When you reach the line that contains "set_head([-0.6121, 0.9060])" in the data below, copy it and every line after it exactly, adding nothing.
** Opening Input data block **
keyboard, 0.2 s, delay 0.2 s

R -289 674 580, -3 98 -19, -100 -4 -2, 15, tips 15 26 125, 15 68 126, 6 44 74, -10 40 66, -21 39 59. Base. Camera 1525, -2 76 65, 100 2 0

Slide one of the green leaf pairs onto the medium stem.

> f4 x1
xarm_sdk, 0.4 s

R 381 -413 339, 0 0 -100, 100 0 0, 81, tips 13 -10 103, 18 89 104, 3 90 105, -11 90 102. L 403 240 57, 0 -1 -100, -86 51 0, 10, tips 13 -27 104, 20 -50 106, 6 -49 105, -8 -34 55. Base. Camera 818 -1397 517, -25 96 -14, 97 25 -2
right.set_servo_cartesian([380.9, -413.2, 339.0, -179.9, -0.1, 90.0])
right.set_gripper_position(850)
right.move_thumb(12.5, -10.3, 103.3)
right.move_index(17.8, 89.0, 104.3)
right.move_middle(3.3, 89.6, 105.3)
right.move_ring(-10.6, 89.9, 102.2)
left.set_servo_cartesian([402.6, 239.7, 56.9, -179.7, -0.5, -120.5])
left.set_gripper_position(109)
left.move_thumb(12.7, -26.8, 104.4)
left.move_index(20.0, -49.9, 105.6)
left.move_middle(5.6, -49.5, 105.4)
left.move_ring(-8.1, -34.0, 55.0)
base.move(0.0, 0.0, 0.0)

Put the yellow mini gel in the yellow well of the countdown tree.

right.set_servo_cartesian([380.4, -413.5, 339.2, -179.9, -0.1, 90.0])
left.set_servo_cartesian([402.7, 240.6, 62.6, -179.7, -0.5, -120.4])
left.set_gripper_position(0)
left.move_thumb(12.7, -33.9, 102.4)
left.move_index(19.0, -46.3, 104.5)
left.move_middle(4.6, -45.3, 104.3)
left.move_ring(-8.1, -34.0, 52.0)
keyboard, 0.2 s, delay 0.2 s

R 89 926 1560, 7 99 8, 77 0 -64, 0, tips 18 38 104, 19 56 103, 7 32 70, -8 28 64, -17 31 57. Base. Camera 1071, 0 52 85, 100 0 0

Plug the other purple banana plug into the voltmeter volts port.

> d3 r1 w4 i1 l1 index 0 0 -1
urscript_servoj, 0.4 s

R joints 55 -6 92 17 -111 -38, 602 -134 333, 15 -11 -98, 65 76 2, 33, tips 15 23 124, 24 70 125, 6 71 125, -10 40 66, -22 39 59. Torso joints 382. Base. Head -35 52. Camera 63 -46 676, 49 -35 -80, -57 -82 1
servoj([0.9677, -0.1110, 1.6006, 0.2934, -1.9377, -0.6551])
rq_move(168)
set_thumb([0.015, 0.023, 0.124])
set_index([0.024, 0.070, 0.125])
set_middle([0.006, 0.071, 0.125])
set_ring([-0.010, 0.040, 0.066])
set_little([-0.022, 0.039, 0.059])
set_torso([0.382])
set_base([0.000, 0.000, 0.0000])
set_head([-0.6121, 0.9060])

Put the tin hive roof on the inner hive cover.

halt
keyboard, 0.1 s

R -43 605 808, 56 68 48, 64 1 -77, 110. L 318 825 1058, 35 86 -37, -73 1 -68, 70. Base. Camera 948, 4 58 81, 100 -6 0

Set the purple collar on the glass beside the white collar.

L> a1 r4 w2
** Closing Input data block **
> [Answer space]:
set_head([-0.6121, 0.9060])

Put the tin hive roof on the inner hive cover.

halt
keyboard, 0.1 s

R -43 605 808, 56 68 48, 64 1 -77, 110. L 318 825 1058, 35 86 -37, -73 1 -68, 70. Base. Camera 948, 4 58 81, 100 -6 0

Set the purple collar on the glass beside the white collar.

L> a1 r4 w2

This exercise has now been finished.